The first term of a geometric progression exceeds the second term by \(2\), and the sum of the second and third terms is \(\frac{4}{3}\). Calculate the possible values of the first term and of the common ratio of the progression.

The terms of our sequence can be written as \(a,ar,ar^2,...\) and the given facts tell us that \[\begin{align*} a&=ar+2 \\ ar+ar^2&=\frac{4}{3}. \end{align*}\] Rearranging and factorising, these equations become \[\begin{align*} a(1-r) &= 2 \\ ar(1+r) &=\frac{4}{3}. \end{align*}\] We can then divide our second equation by our first giving \[\frac{r(1+r)}{1-r}=\frac{2}{3}\] which we can rearrange into a quadratic. \[\begin{align*} 3r(1+r)&=2(1-r) \\ 3r^2+5r-2&=0 \end{align*}\]
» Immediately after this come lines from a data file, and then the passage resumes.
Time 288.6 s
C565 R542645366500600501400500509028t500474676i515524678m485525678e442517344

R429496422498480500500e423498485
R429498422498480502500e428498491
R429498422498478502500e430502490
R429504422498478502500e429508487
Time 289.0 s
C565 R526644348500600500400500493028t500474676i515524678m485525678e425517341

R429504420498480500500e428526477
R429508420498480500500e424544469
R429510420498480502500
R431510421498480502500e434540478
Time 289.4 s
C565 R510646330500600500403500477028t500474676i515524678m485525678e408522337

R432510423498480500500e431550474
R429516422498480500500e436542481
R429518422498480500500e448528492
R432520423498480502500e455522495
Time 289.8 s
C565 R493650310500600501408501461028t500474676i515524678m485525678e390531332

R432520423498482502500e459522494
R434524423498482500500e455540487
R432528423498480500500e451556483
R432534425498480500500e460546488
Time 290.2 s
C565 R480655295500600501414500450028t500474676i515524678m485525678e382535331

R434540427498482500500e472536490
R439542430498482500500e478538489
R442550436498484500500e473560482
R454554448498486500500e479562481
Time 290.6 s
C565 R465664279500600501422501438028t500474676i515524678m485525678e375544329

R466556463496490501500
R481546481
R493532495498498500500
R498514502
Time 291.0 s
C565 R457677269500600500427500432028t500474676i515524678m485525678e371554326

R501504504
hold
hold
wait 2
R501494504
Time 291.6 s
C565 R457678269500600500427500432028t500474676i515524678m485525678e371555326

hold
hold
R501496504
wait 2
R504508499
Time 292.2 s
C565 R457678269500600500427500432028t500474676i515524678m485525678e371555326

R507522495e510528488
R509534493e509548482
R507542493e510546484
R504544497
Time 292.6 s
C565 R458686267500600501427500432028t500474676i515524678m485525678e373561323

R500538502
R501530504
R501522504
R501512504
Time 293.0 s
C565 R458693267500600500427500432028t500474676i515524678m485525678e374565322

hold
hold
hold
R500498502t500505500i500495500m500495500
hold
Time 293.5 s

Using the quadratic formula or by factorisation we find that the common ratio \[r=\frac{1}{3}\quad\text{or}\quad-2.\]

Now that we have the common difference we can calculate our first term \[a=\frac{2}{1-r}=3\quad\text{or}\quad\frac{2}{3}.\]

Given further that all the terms of the progression are positive, calculate the sum to infinity.

If all the terms are positive the common ratio cannot be negative, so we must have \(r=\frac{1}{3}\) and \(a=3\).

Substituting these values into the formula for the sum to infinity we have \[\begin{align*} S_\infty &= \frac{a}{1-r} \\ &=\frac{3}{2/3}=\frac{9}{2}. \end{align*}\]